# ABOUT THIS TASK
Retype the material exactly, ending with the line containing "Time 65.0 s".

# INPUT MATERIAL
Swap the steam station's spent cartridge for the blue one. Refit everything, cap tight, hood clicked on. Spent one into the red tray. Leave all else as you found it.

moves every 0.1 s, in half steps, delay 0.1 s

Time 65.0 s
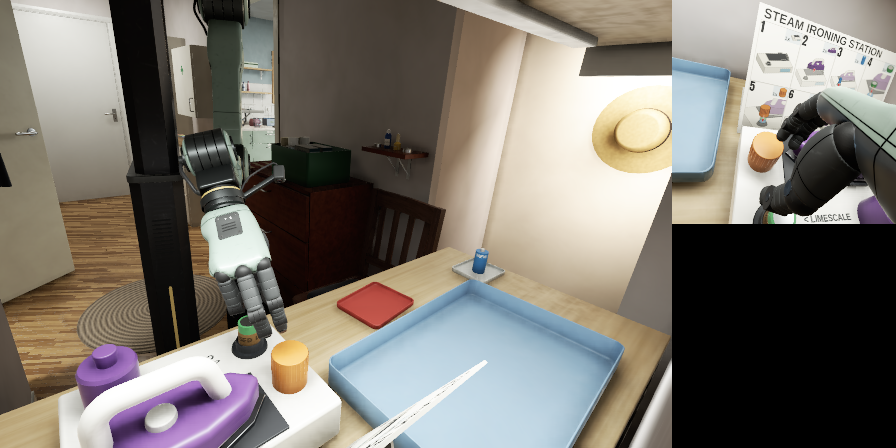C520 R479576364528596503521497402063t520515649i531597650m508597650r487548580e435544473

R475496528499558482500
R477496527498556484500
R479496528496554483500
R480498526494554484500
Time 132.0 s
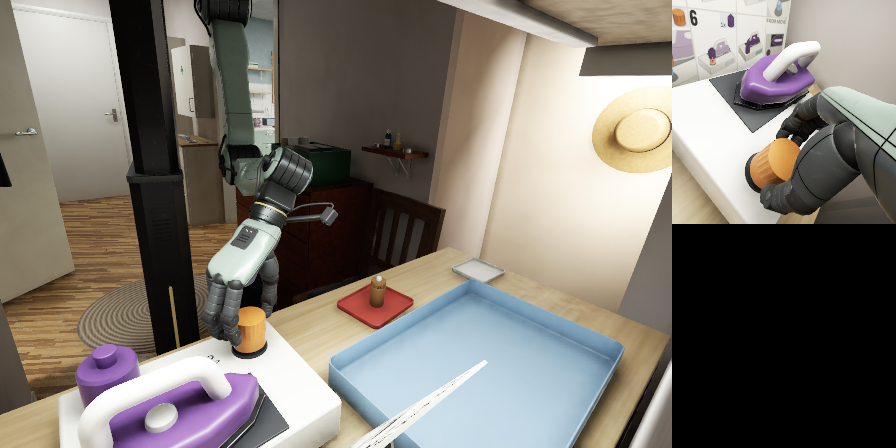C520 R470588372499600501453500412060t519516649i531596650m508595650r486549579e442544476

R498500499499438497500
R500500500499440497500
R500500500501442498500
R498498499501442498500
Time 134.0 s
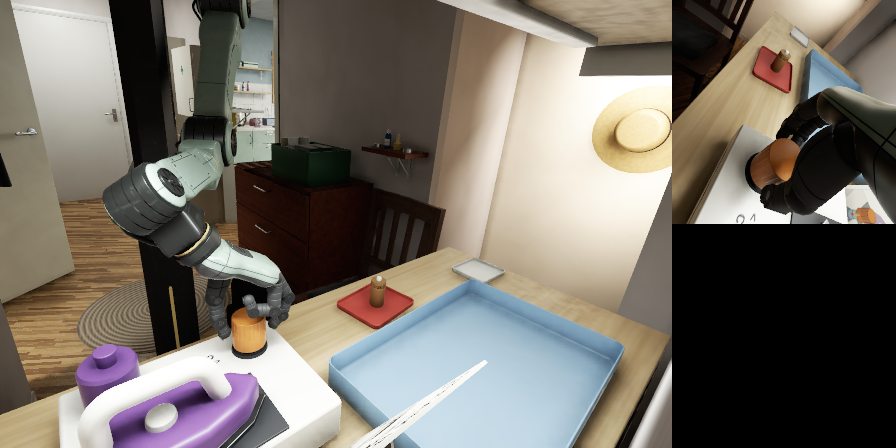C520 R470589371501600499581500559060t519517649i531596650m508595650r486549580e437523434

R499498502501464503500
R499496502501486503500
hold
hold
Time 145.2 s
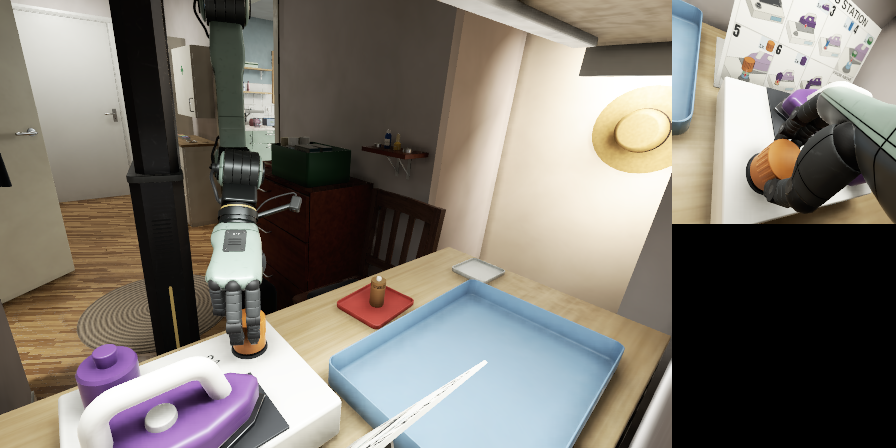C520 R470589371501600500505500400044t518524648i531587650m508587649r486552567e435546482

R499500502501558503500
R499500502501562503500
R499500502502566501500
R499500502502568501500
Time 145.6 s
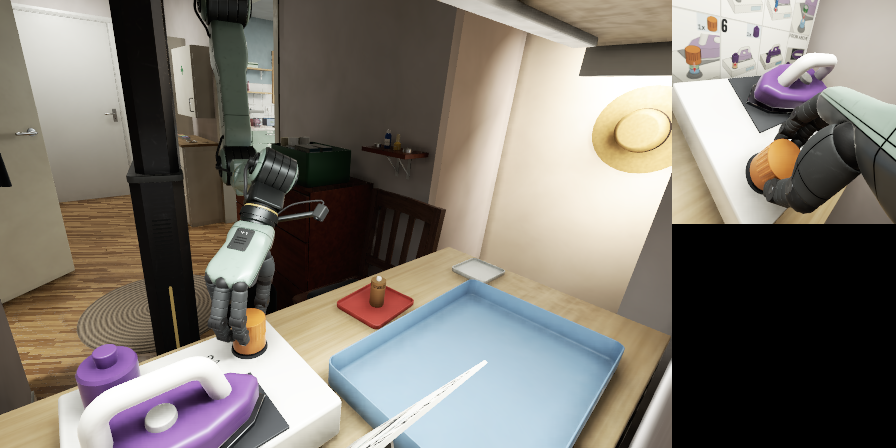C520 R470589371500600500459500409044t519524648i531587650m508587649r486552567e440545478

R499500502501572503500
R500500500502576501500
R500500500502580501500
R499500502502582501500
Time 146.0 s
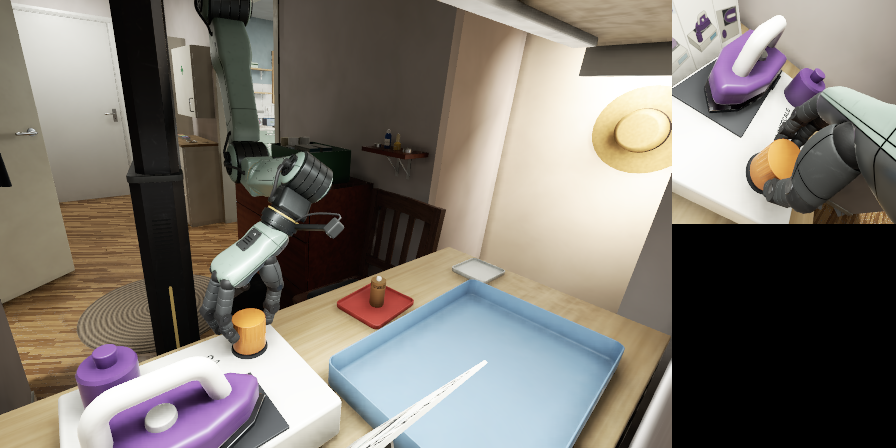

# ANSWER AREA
Swap the steam station's spent cartridge for the blue one. Refit everything, cap tight, hood clicked on. Spent one into the red tray. Leave all else as you found it.

moves every 0.1 s, in half steps, delay 0.1 s

Time 65.0 s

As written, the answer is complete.